Pero la sensación de añoranza de una ciudad que está hecha “a medida del hombre -señala- cada vez era mayor y quería que mi hija creciera en un ambiente más grande, más cercano a la realidad de nuestra familia”.
Desde el alma
Marina piensa en voz alta, habla de los inmigrantes italianos que llegaron a la Argentina llenos de sueños y que tal vez ella y sus padres hicieron el camino a la inversa, casi sin darse cuenta o inconscientemente para conocer la tierra de sus ancestros. “Algo en la sangre hay”, señala.

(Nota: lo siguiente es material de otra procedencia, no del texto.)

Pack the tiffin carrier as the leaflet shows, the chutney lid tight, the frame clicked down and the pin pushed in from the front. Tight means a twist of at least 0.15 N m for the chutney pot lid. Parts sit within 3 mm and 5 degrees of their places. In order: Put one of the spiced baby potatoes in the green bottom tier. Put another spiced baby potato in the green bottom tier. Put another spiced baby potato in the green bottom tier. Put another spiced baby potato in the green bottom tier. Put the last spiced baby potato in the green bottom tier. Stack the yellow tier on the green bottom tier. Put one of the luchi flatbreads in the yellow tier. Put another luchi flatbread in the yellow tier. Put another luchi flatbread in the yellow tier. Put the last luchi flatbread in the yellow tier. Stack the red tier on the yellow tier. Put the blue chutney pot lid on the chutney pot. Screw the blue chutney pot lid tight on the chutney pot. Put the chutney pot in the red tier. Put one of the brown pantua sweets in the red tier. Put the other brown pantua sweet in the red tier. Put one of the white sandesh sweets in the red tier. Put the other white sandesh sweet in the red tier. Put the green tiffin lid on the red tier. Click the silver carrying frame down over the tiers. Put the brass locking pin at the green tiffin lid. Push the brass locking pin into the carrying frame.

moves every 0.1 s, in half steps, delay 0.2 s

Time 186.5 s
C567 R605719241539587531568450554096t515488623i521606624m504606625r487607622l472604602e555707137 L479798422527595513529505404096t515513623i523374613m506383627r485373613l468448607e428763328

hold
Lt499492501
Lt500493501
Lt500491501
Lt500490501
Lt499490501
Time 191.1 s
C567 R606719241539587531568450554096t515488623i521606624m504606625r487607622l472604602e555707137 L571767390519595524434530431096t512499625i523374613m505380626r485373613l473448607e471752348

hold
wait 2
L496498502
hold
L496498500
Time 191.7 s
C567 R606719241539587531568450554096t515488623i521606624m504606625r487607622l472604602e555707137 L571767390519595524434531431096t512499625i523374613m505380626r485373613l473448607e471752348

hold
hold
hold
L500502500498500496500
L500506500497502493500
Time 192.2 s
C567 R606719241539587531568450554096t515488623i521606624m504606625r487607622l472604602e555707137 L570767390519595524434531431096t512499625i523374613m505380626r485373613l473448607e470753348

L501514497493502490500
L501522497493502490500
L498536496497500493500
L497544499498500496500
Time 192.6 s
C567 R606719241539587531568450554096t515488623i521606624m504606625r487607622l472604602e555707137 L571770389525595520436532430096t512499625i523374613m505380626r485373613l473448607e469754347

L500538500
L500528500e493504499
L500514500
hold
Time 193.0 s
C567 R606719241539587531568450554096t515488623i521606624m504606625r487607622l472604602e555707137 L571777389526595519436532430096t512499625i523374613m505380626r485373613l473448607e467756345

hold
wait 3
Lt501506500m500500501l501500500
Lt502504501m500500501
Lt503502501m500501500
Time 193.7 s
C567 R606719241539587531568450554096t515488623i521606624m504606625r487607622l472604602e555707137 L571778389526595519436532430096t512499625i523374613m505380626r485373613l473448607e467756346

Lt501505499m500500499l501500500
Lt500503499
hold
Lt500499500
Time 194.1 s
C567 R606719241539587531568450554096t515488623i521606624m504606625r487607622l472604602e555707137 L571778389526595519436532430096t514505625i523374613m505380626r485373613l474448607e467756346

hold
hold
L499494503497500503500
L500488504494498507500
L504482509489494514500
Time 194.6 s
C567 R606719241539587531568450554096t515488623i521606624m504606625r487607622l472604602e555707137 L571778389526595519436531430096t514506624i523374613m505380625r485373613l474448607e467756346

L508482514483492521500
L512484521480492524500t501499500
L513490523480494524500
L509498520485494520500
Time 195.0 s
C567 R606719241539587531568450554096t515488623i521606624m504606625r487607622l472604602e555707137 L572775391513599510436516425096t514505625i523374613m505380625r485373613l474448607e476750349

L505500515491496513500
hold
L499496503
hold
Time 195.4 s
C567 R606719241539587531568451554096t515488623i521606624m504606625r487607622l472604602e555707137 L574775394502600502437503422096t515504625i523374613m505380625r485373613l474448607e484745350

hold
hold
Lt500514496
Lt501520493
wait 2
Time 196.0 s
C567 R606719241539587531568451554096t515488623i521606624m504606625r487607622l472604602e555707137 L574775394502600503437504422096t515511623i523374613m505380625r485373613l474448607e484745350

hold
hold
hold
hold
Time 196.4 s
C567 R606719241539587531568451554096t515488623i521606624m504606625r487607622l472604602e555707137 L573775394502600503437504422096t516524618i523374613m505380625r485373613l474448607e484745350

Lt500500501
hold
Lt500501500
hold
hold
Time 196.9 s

“La primera foto la hice cuando mi hija Lara tenía un mes, estaba en la estación de trenes con mi máquina digital que no era nada del otro mundo. Allá barren la calle muy temprano y el hombre encargado del aseo tenía todos sus elementos en un carro y como llovía se resguardaba bajo un paraguas color fucsia. Yo estaba esperando el tren que me llevaría a abordar el avión que me traería a la Argentina y cuando tomo la foto y veo el resultado me acordé de mi padre siempre dice: ´La foto tiene que tener algo´. Y ésa tenía algo. Y muchas veces veo cosas que no son fotos pero me gustan y la tomo y no dice nada. Este barredor del paraguas fue la primera constatación de que en realidad llevo la fotografía en el alma”.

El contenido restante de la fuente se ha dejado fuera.